With Benford the Law the law in the UK, a couple of weeks ago a man was convicted of murdering his two young children by shooting them through the back of the head with a shotgun.
The man, Benford, was convicted under a provision of the Criminal Justice Act 1988 (CJA).
It was the second time that a British criminal had been convicted under the law and the first time in Britain since the 1871 murder of Sir William Blackadder.
In 2002, a young man in the United States, William Pemberton, was sentenced to life in prison after being convicted of killing his two children.
In 2007, a woman in Texas was convicted in a similar way for killing her five children by throwing them into a car.
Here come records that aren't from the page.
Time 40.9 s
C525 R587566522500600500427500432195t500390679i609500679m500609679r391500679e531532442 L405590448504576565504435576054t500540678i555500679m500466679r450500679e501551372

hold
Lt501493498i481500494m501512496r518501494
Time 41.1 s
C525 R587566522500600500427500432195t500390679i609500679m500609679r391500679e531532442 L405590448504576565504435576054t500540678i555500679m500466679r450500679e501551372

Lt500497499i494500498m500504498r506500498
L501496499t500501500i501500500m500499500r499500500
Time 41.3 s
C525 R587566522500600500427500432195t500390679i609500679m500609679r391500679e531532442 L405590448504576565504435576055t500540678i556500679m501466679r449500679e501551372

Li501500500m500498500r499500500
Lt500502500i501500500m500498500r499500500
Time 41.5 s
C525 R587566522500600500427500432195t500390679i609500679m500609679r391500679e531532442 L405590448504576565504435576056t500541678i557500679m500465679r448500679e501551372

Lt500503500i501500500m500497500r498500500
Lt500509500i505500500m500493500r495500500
It is unclear what the relationship between the two cases is.
But the law has become something of a rallying cry for people who have been victims of child abuse, as they argue that it protects them from harm.
Benford, a barrister who specialises in child protection, is a former child psychologist and a former adviser to the police watchdog, the Independent Police Complaints Commission.
She said: I think the whole idea that it would protect children is nonsense.
I have seen many cases where young children are put through a process where they are exposed to a number of different types of trauma and, quite often, these kinds of traumatic experiences do not lead to the same type of behaviour that a criminal would.
They can result in severe psychological damage to children.
It is important to remember that this is not about the protection of children.
It is about protecting the family and the home.
And it is important that those who are perpetrators of child cruelty be brought to justice.
In 2005, the CPS launched a national investigation into child abuse in the justice system.
The investigation found that the CPS was often reluctant to act on reports of abuse, often refusing to make the necessary arrangements.
More recently, a number a women have been prosecuted under the CJA in relation to child abuse.